Monday, November 17, 2008


We'll get to Voice of San Diego when I'm home for more than a couple of days. For now, just a brief mention of a publication I look at whenever things seem hopeless. Newspapers & Technology is celebrating its 20th anniversary, and reading it reminds one that for all the theological and ideological comments on journalism, Hal Holbrook's rule still goes: Follow the money. In this case, follow the money spent on presses, prepress systems, mailroom equipment and the like.

This world has slowed down in the last couple of years, but has not come to a stop. Newspapers are still buying print production equipment (OK, if anyone would like to cue Mark Potts to say, "The fools!", go ahead). Newspaper press suppliers see their future in digital presses that can re-create the Neighbors section at far less cost. They see newspaper management as -- dare we say it -- stuck in the past by not trying to figure out what individual customers want. They are fitting out papers for 42-inch webs but are adding towers for color and investigating how to change 21-inch presses to 17- or 14-inch cutoffs, which would still allow sectionalization. They are saying the day of the straight-run press that could print 96-page newspapers all at once is over and that what is needed is more products, fewer pages, smaller circulations and higher quality.

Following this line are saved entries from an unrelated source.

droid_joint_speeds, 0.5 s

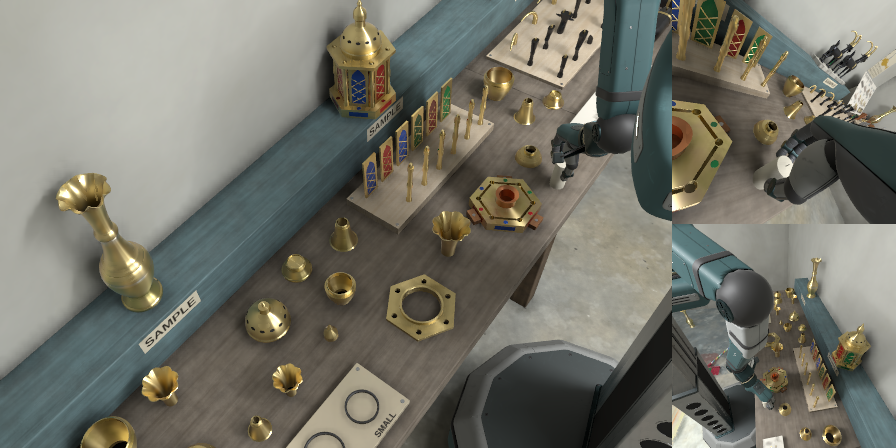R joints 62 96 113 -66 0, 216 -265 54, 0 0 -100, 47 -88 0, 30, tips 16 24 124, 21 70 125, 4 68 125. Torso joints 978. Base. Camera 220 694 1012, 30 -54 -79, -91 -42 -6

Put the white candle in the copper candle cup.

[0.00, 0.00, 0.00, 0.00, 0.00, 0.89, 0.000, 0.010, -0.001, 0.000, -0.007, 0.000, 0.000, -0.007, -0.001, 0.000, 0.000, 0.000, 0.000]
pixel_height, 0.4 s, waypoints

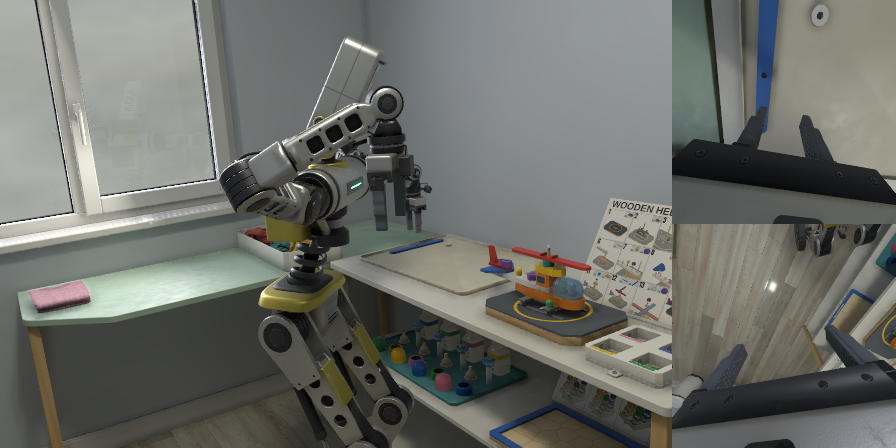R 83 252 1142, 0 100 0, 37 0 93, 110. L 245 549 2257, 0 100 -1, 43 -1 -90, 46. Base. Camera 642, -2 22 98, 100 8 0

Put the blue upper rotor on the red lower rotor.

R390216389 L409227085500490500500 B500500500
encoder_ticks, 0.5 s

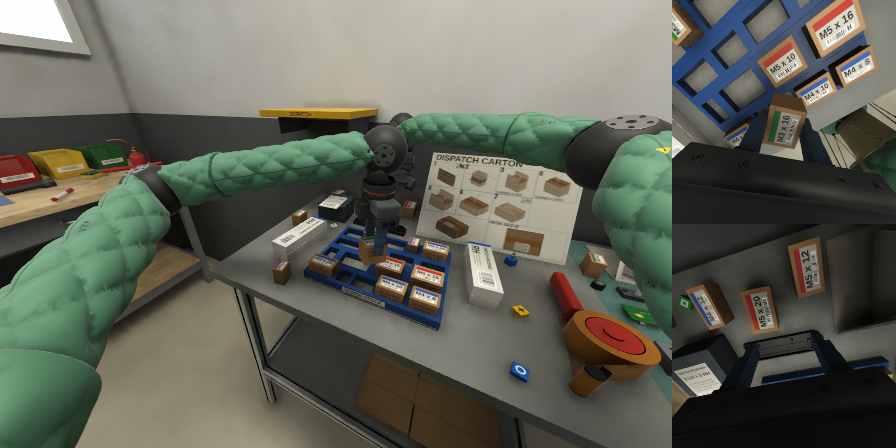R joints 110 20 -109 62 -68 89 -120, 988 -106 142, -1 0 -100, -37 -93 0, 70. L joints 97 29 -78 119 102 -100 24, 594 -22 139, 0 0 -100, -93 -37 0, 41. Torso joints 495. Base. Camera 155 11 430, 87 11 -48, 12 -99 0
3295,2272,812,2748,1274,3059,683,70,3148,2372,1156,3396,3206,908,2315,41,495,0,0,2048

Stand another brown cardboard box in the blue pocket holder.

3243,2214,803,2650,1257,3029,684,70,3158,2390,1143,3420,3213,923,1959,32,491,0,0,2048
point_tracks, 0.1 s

Advertisers have said for years that they want smaller, more targeted circulations. Print equipment vendors are saying that the future is smaller, more targeted circulations. In other words, putting out papers with smaller, more targeted circulations with better quality content, and thus more attractive to advertisers, would be a strategy for success -- except in the minds of journalists, who would continue to trash the newspaper business over the falling circulations that everyone except journalists seems to want.